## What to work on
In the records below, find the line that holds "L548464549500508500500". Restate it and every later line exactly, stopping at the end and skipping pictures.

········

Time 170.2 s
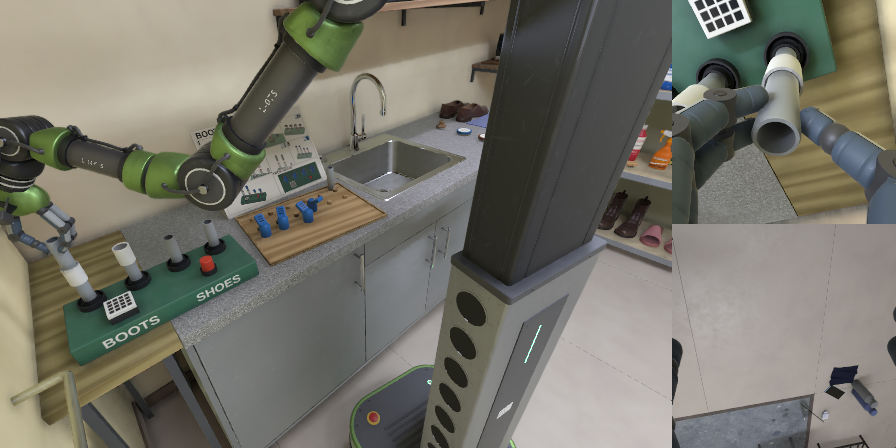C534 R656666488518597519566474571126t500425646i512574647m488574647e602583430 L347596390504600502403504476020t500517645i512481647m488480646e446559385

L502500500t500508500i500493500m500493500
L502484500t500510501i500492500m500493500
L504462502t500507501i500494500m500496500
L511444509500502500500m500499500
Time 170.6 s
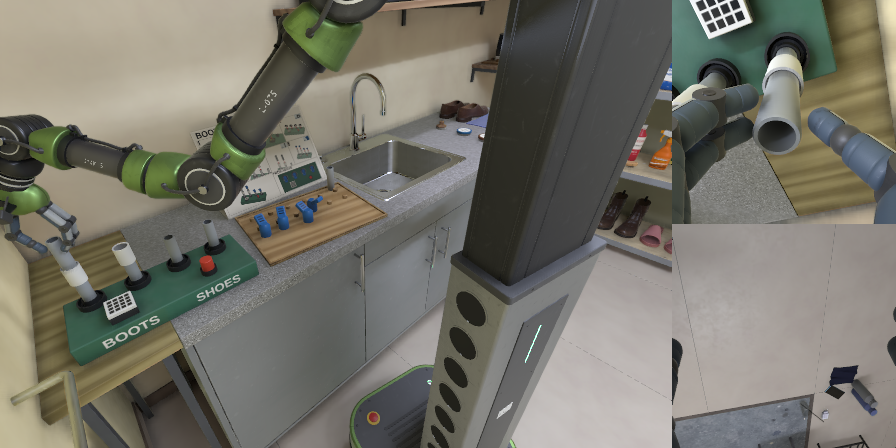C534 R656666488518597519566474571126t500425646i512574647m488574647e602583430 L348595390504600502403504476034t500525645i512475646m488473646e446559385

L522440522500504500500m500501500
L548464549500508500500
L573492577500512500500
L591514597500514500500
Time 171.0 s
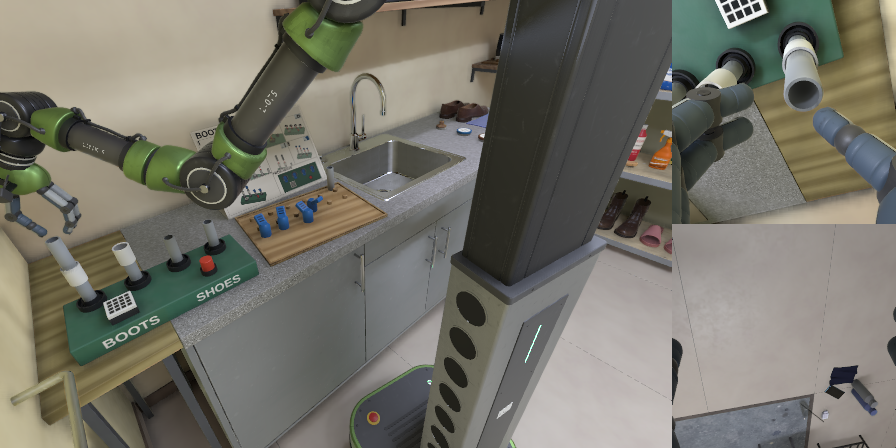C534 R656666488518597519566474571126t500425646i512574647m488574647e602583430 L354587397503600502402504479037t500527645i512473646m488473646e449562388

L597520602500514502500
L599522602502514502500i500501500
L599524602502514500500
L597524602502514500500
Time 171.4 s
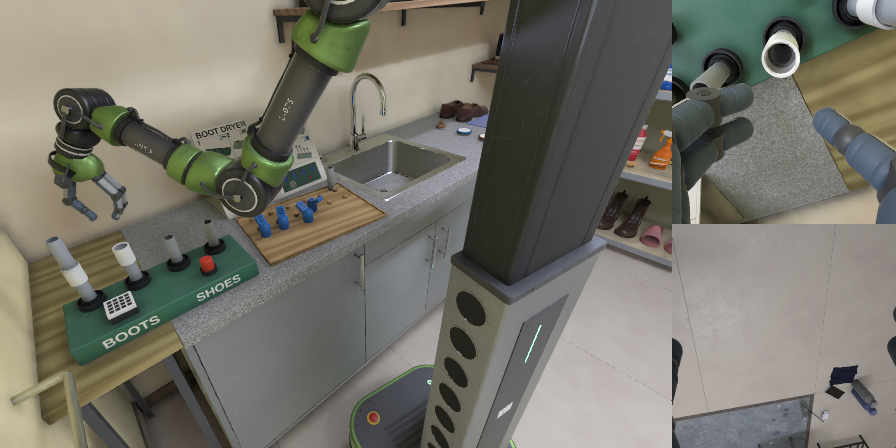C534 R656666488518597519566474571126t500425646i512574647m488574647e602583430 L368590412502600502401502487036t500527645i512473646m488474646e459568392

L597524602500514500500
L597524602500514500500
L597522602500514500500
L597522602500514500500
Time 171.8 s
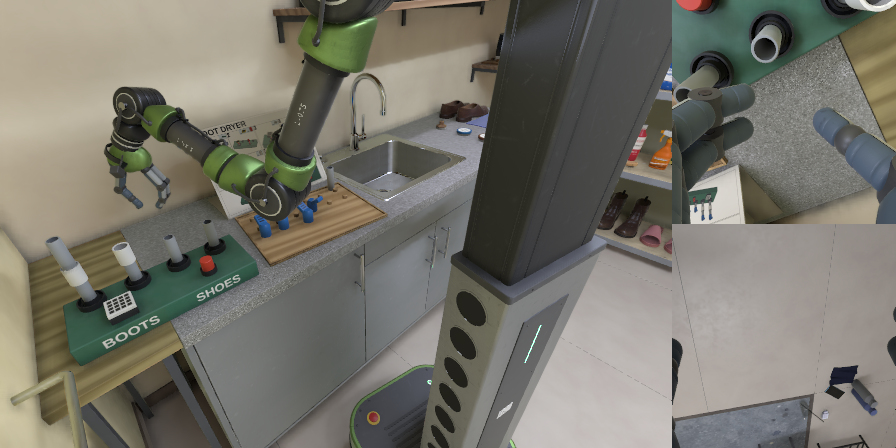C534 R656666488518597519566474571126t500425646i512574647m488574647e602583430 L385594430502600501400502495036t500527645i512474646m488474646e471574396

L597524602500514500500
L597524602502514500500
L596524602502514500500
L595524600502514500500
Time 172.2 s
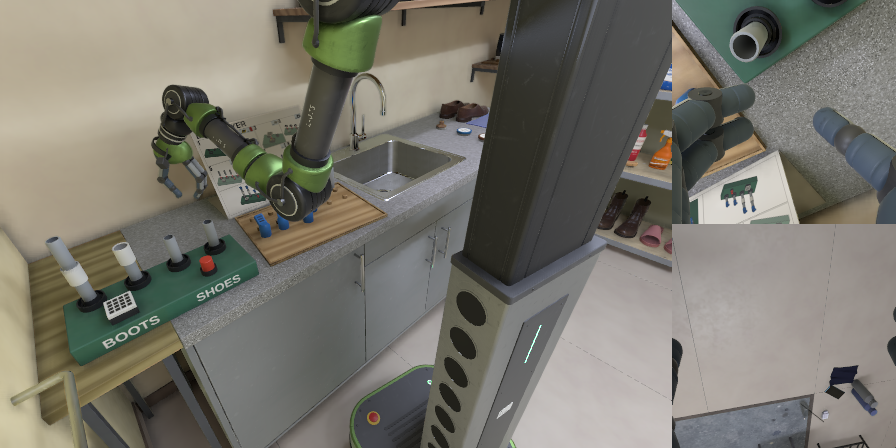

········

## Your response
L548464549500508500500
L573492577500512500500
L591514597500514500500
Time 171.0 s
C534 R656666488518597519566474571126t500425646i512574647m488574647e602583430 L354587397503600502402504479037t500527645i512473646m488473646e449562388

L597520602500514502500
L599522602502514502500i500501500
L599524602502514500500
L597524602502514500500
Time 171.4 s
C534 R656666488518597519566474571126t500425646i512574647m488574647e602583430 L368590412502600502401502487036t500527645i512473646m488474646e459568392

L597524602500514500500
L597524602500514500500
L597522602500514500500
L597522602500514500500
Time 171.8 s
C534 R656666488518597519566474571126t500425646i512574647m488574647e602583430 L385594430502600501400502495036t500527645i512474646m488474646e471574396

L597524602500514500500
L597524602502514500500
L596524602502514500500
L595524600502514500500
Time 172.2 s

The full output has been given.